Removed duplicate strings in a column

Posted: Tue Jun 10, 2014 5:58 am
by Harini
Hi All,

Am trying to concatenate a error description column, based on key column.

Say my data is like this.

ID, Number, Error Code
100, MD350, Invalid Amount
101, MD310, Invalid Account
102, MD350, Invalid Code
103, MD400, Invalid Transaction
104, MD350, Invalid Code

I wanted combine the error code for all the transaction which has same number. Eg:

My output would look like:

100, MD350, Invalid Amount, Invalid Code, Invalid Code

I am able to achieve this using Sort, Key change and comparing previous and current values. The problem now i face is to remove duplicates there.

Say if i want to remove the 'Invalid Code' which is repeating twice there. Is there a way we can look for a string which is repeating in a column and remove it?

Thanks.

Posted: Tue Jun 10, 2014 6:28 am
by ArndW
There are several ways to do this, but I'd keep it simple and use the INDEX() function before adding a new error code to the string holding the error codes. If "INDEX(ConcatenatedString,In.ErrorCode,1)=0 THEN {add} ELSE {don't add}".

Posted: Tue Jun 10, 2014 12:56 pm
by ssnegi
you can use count function on the previous string.
if count(Previous String, "Current String") > 0 then don't concatenate else concatenate.

Posted: Fri Jun 20, 2014 10:57 pm
by Harini
Premium membership expired :(

Actually, the way, i would have to identify multiple errors would be in the same variable. Eg: If a record is going through multiple lookups, i check for the derived values which is null in the transformer in the same variable and am populating it.

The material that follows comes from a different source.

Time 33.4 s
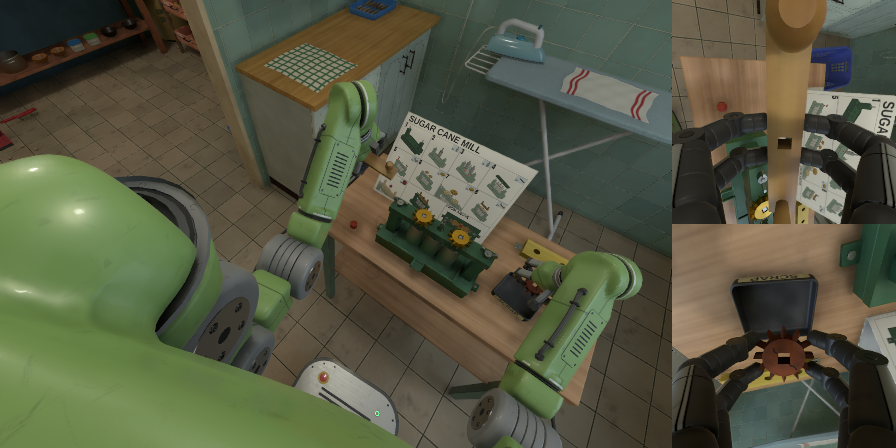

Posted: Mon Jun 23, 2014 3:06 am
by mesuku
You can get this output by deleting duplicates ( Second & Third Columns in source) and then concatinate the error code coumn data using sort and transformer stage


Thanks
Suresh

Posted: Tue Jun 24, 2014 1:18 pm
by shepli
1) Sort the data with the Number and (then) ID as key
2) In a transformer, use a Stage Variable, e.g. MySV, to hold the "ID, Number, Error Code" values from the first row (no output).
2) Go thru the dataset row by row,
If the Nunber in a current row is the same as the previous row, concatenate the Error Code to the Stage Variable, no output (Note: you may not want to use comma as delimiter for the Error Code because it may created multiple columns);
If the Number is different from the previous row, output the value held in the Stage Variable and reset the Stage Variable to the "ID, Number, Error Code" values from the currentt row.
3) You need to have a way to handle the last row.

Hope the above helps.